Examples of Multilingual Service Calls

Python

import base64
from openai import OpenAI

API_BASE_URL = "http://0.0.0.0:8080"

# Initialize OpenAI client
client = OpenAI(
    api_key='xxxxxxxxx',
    base_url=f'{API_BASE_URL}'
)

# Function to convert image to base64
def encode_image(image_path):
  with open(image_path, "rb") as image_file:
    return base64.b64encode(image_file.read()).decode('utf-8')

# Input image path
image_path = "medal_table.png"

# Convert the original image to base64
base64_image = encode_image(image_path)

# Submit information to the PP-DocBee model
response = client.chat.completions.create(
    model="pp-docbee", # Select model
    messages=[
        {
            "role": "system",
            "content": "You are a helpful assistant."
        },
        {
            "role": "user",
            "content":[
                {
                    "type": "text",
                    "text": "Recognize the content of this table and output the content in HTML format."
                },
                {
                    "type": "image_url",
                    "image_url": {"url": f"data:image/jpeg;base64,{base64_image}"}
                },
            ]
        },
    ],
)
content = response.choices[0].message.content
print('Reply:', content)

📱 Edge Deployment: Edge deployment is a way of placing computing and data processing functions on the user device itself, allowing the device to process data directly without relying on remote servers.
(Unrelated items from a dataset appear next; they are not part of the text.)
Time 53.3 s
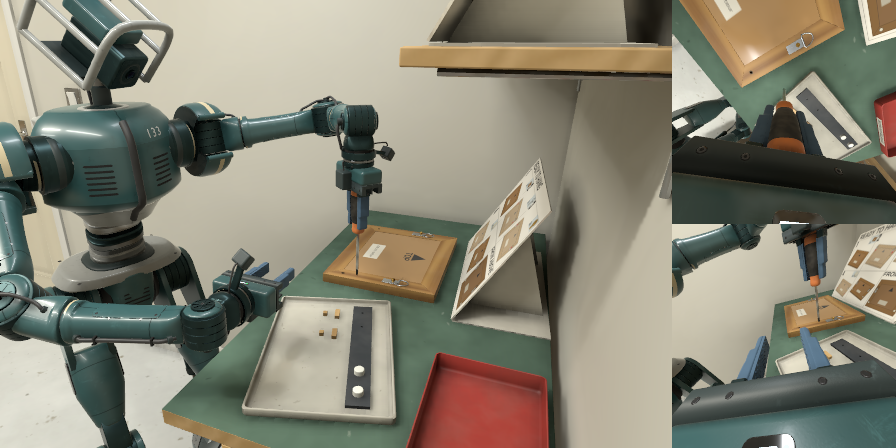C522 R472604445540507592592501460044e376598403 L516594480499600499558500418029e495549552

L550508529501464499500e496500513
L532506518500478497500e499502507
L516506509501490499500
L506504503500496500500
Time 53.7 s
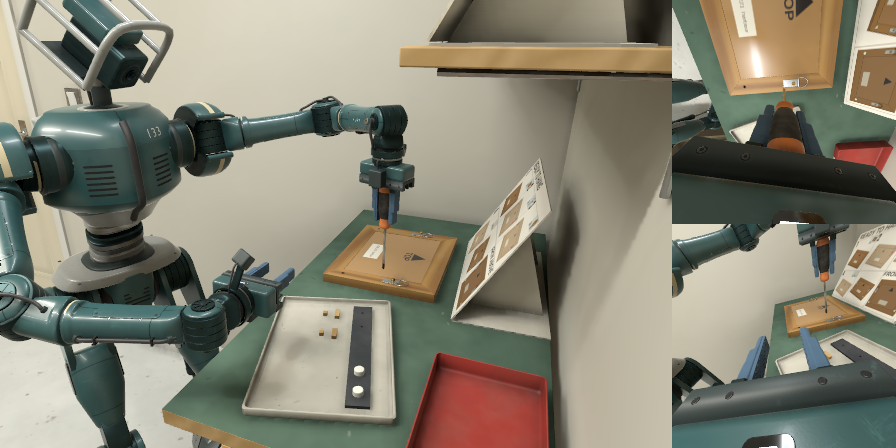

PaddleX supports deploying models on edge devices such as Android. For detailed edge deployment processes, please refer to the PaddleX Edge Deployment Guide. You can choose the appropriate deployment method for your needs and proceed with subsequent AI application integration.

4. Secondary Development¶

Currently, this pipeline does not support fine-tuning training and only supports inference integration. Future support for fine-tuning training is planned.

5. Multi-Hardware Support¶

Currently, this pipeline only supports GPU and CPU inference. Future support for more hardware adaptations is planned.